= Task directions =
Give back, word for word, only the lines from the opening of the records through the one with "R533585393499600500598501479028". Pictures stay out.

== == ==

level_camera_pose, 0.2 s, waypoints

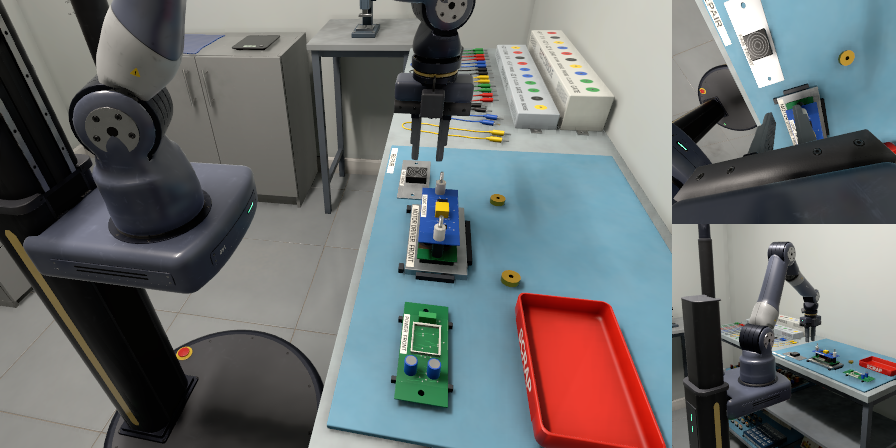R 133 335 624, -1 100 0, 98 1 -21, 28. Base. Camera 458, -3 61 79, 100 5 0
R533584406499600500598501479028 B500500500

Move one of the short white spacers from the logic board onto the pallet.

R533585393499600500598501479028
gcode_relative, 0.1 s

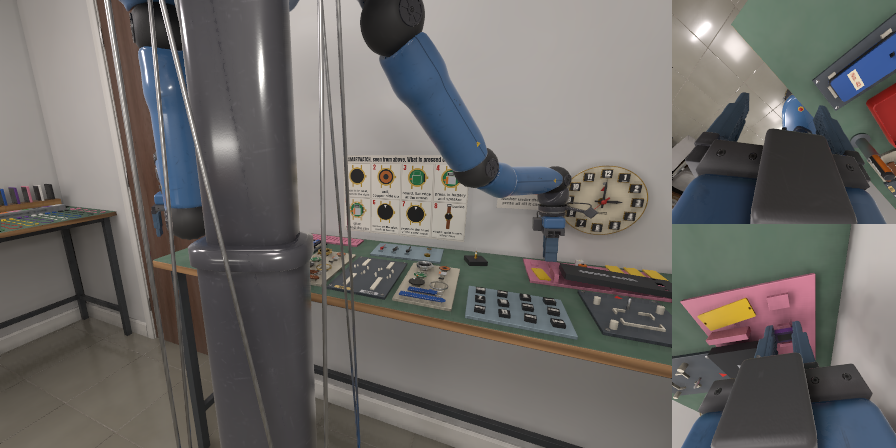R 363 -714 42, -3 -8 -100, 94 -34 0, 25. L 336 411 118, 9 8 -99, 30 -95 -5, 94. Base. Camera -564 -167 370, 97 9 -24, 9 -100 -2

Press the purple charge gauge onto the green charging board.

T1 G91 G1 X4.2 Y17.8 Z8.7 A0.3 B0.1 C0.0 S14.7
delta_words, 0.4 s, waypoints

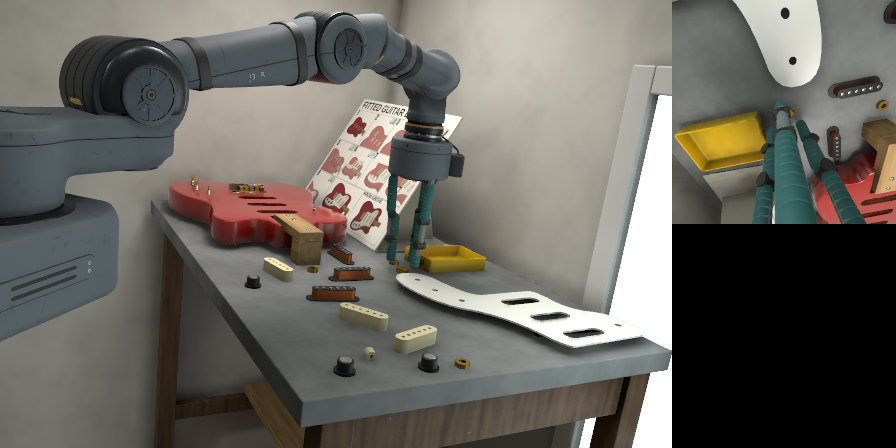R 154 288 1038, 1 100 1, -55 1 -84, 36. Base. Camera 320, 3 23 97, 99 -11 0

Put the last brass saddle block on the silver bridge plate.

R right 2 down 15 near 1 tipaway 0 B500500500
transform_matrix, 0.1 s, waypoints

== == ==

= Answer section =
level_camera_pose, 0.2 s, waypoints

R 133 335 624, -1 100 0, 98 1 -21, 28. Base. Camera 458, -3 61 79, 100 5 0
R533584406499600500598501479028 B500500500

Move one of the short white spacers from the logic board onto the pallet.

R533585393499600500598501479028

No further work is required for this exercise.